Фрау Керстен прождала в одиночестве полчаса, потом час. Генерал обычно был образцом пунктуальности. Наконец, она позвонила ему, но, не дождавшись ответа, бросилась к нему в комнату, которая была в каких-то двухстах шагах от нее. Фрау обнаружила Иешоннека распростертым на полу, а рядом с ним – пистолет. Не было слышно никаких выстрелов.
Почему Ханс Иешоннек, начальник Генштаба люфтваффе во времена блестящих побед, сейчас, в начале его падения, совершил самоубийство? Может, по причине шока от налета на Пенемюнде?
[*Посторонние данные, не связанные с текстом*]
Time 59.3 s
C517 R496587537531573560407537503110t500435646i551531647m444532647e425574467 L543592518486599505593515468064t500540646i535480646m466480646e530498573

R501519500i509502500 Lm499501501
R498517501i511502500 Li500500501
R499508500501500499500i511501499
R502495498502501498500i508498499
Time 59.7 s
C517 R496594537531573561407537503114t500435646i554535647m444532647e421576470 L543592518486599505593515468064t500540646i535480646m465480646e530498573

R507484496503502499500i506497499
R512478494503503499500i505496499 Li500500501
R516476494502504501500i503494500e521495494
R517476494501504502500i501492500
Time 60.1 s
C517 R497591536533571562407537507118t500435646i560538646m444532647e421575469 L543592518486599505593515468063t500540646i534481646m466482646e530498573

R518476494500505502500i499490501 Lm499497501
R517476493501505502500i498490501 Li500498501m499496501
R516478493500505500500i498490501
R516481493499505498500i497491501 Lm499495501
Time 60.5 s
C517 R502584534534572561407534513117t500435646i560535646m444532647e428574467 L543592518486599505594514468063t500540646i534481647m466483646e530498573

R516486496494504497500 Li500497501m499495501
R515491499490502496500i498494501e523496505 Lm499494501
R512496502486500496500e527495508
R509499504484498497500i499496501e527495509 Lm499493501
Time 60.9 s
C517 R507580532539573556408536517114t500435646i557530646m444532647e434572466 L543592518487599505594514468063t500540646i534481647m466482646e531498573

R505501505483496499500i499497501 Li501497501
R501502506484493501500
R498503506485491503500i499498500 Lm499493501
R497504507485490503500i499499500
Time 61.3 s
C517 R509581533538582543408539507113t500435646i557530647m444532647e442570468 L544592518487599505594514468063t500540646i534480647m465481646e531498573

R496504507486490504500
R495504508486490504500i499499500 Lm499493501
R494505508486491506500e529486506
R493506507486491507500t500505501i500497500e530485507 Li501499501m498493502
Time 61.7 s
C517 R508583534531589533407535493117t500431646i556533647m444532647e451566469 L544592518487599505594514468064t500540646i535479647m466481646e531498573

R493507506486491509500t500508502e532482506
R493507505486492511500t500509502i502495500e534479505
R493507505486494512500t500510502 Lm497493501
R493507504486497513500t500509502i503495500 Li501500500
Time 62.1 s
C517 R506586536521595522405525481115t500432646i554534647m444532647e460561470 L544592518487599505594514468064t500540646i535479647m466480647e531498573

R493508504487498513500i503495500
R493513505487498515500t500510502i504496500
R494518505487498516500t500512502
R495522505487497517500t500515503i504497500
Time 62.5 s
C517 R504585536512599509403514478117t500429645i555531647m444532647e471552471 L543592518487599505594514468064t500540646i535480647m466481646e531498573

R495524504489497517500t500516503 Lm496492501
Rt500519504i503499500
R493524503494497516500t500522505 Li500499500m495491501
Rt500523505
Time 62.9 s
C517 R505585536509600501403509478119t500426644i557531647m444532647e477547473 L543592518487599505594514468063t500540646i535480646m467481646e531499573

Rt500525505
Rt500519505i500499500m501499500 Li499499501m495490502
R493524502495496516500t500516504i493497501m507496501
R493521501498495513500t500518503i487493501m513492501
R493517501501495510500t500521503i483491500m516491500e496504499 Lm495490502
Лехтенберг, который возвратился после звонка от фрау Керстен, нашел записку с почерком своего шефа, в которой тот отразил свои последние мысли: «Больше не могу работать вместе с рейхсмаршалом. Да здравствует фюрер!»
Разве Удет не писал что-то похожее как раз перед тем, как уйти из жизни в ноябре 1941 года?
Вскоре после этого в комнату тяжелой поступью вошел Геринг и остался наедине с умершим на десять минут. Потом он появился с искаженным лицом и вызвал Лехтенберга.
– Скажите мне всю правду, – потребовал он. – Почему он это сделал?
Лехтенберг с любопытством посмотрел Верховному командующему в глаза. Что хочет услышать Геринг? Действительно всю правду? Или что-нибудь такое, что могло бы его очистить и создать впечатление, что начальник Генштаба был вынужден покончить с собой из-за груза своих собственных недостатков? Лехтенберг решил воспользоваться возможностью, предоставленной ему этим редким тет-а-тет.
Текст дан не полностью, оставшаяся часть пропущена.